The second, more subtle, objection is the one I'm not so sure has been made before. It concerns a step that is easy to miss within the PBR argument, and that is that the move from the individual systems to the joint system assumes a passage from individual objective state spaces $\Lambda_1$ and $\Lambda_2$ to a total joint space of $\Lambda_1 \times \Lambda_2$. Besides providing another attack vector on the theorem by itself (though I believe some have followed at least direct approaches down that line and not found them very fruitful), the more interesting line of objection is what it says regarding the assumptions underlying the Bell-like framework I just described. In particular, to what extent can we consider the "state" $\lambda$, or even for that matter, $|\psi\rangle$, to truly belong solely to the system?
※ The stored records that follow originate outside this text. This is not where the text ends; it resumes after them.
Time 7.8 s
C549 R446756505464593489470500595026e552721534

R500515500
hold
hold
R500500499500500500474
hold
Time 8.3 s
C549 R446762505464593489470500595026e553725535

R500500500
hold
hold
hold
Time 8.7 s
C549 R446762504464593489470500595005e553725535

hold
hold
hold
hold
Indeed, here's a simple thought experiment as to why we should think that frameworks of the kind P, B, and R use shouldn't be used, and it requires us to remember, as seem strangely often forgotten, that quantum mechanics, as the name suggests, is a theory of mechanics - in all this, let's not lose sight of basic physics principles! In particular, we can shift physical reference frames - for all this stuff about talking about "agents", "knowledge" and "observer effects" and what not, it seems often ignored is the question of a simple change of coordinates of the kind you learn about in your first course in Newtonian mechanics.
Suppose we have a setup located far out in the depths of space, away from gravity and other perturbing forces. There is a single electron, surrounded by some probing apparatus which, depending on how it's oriented, will measure a different component of the electron's spin angular momentum vector. We consider this apparatus to include enough capabilities it can be treated as a quantum agent, e.g. maybe it's running an AI program. The whole thing is prepared so that it regards the electron it has as being in a state like $\left|\uparrow\right\rangle$.
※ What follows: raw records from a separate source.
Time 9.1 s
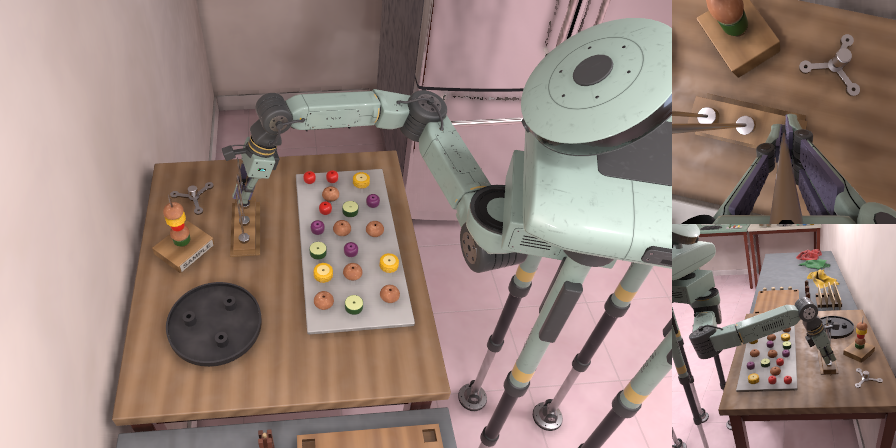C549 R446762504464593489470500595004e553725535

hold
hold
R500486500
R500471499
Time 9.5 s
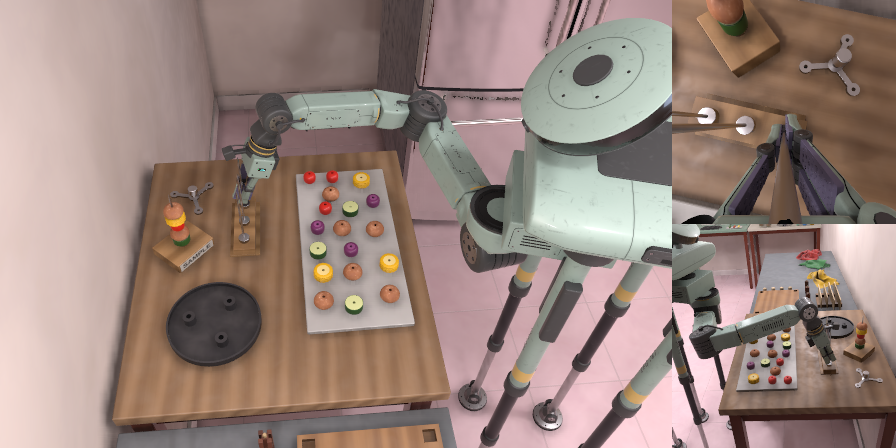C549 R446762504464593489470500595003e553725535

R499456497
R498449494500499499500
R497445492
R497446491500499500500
Now, here's something. This agent has reaction wheels attached to it. It can rotate - change its orientation - without influencing the electron. Suppose it uses them to execute a 90-degree repositioning maneuver around it. Presumably, $\lambda$ for the electron should not change, right? Yet in order to calculate the correct probabilities for the measurement, it must now assign it the Hadamard state
$$|+\rangle = \frac{\left|\uparrow\right\rangle + \left|\downarrow\right\rangle}{\sqrt{2}}$$
and will obtain $\uparrow$ or $\downarrow$ with probability $\frac{1}{2}$. Yet nothing changed about $\lambda$! This situation cannot easily be accounted for in the PBR framework! Either we have to assume that $\lambda$ is somehow strangely altered "spookily" by the rotation, or we have to assume the set of questions the agent is asking is changing. The trouble with the second option is that it violates fundamental physical symmetry laws: namely, it tells us there is a preferred orientation in space, against which those questions are defined, because no such transformation appears in the PBR framework itself - the operators all remain the same, only the quantum state $\left|\psi\right\rangle$ changes.
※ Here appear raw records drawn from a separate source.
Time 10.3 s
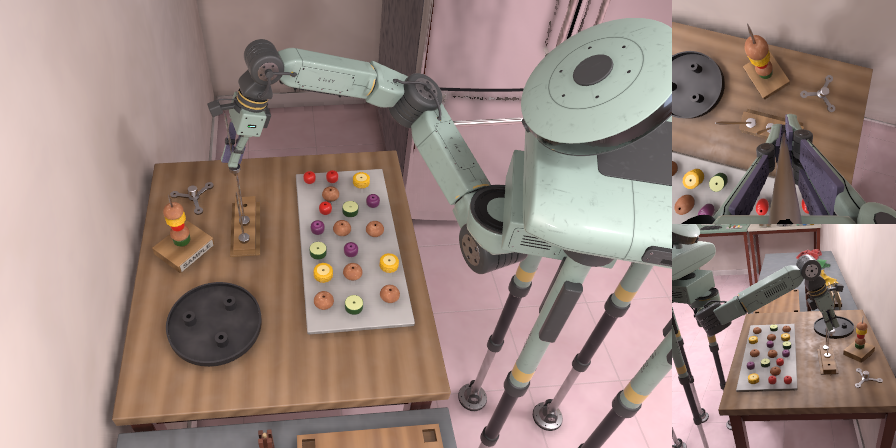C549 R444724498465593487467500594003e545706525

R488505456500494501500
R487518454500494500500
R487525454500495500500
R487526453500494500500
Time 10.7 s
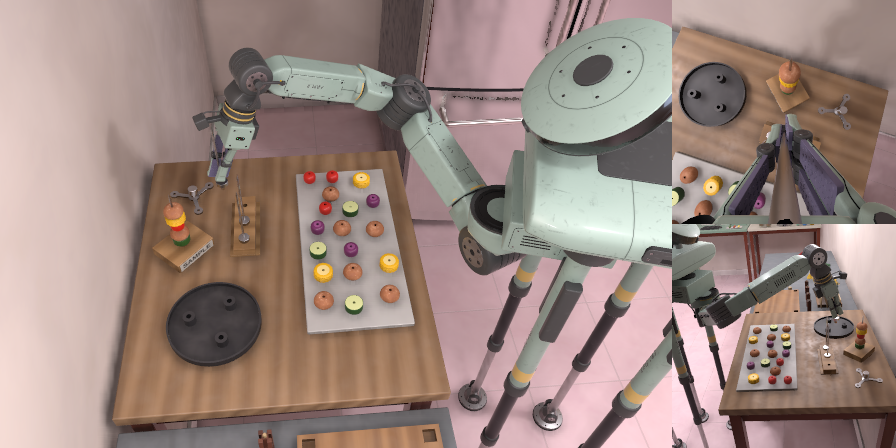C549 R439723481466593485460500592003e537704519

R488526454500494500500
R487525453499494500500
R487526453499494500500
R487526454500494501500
Hence, the thesis I would suggest is that, in fact, our quantum pure state assignment $|\psi\rangle$ actually does not just capture the "state of the system" alone, but instead reflects also some stuff about the situation of our agent viz. that system. In particular, there is no reason that $P(\hat{\Pi}|\lambda)\ d\mu_\psi(\{ \lambda \})$ should be considered sufficient to generate the probability given by QM to begin with, because it also needs conditioning upon some further aspects of the world external to the system! And that is tacitly stamped out because the movement to the Cartesian product when considering the joint systems is in effect to limit the referents solely to the systems themselves.
And indeed, Rovelli's relational interpretation is very natural for dealing with this scenario, and cannot be given an ontology in the PBR framework, because it does not assign objective states $\lambda$ to single systems alone, but instead to pairs of systems. In particular, relational ontology might look something like this: if we have three systems, $a$, $b$, and $c$ where $b$ and $c$ can act as agents observing $a$, then we would say the pairs $(b, a)$ and $(c, a)$ (where I've written it in the form $(\text{agent}, \text{system})$) have (different!) objective states $\lambda$, but not $a$ itself, nor presumably $b$ or $c$ by themselves (very interesting metaphysical implications). (Note that we could add a "self-state" to pairs like $(a, a)$, but it will not be the one observed by any external measurer.) Most particularly, in the PBR setup we have the systems $a$ and $b$, individual measurers $m_a$ and $m_b$, and joint measurer $m_j$. Then the pairs $(m_a, a)$, $(m_b, b)$, $(m_j, a \otimes b)$ could (and will!) all have different states, too. But also note that Rovelli doesn't say $\Lambda$ is distinct from the Hilbert space $H$ of any of the systems - they could, in fact, be one and the same.
Going back to our example, the mechanical rotation process I described would then be understood as changing the state of the relational pair involving the measuring agent and measured system, but changes nothing about the state of that measured system individually.
Best Answer
Experimental tests of PBR can be found here and here - searching for references and citations will lead you to more. Both experiments require the more sophisticated treatment presented towards the end of the original paper (and expanded upon in later papers) which allows for experimental noise and imperfect measurements.
And of course, the PBR theorem rests on assumptions and is therefore subject to loopholes which circumvent its conclusion. It's up to you whether you think those assumptions are reasonable; searching for more information about them may lead you to further theoretical or experimental results which help to close the corresponding loopholes.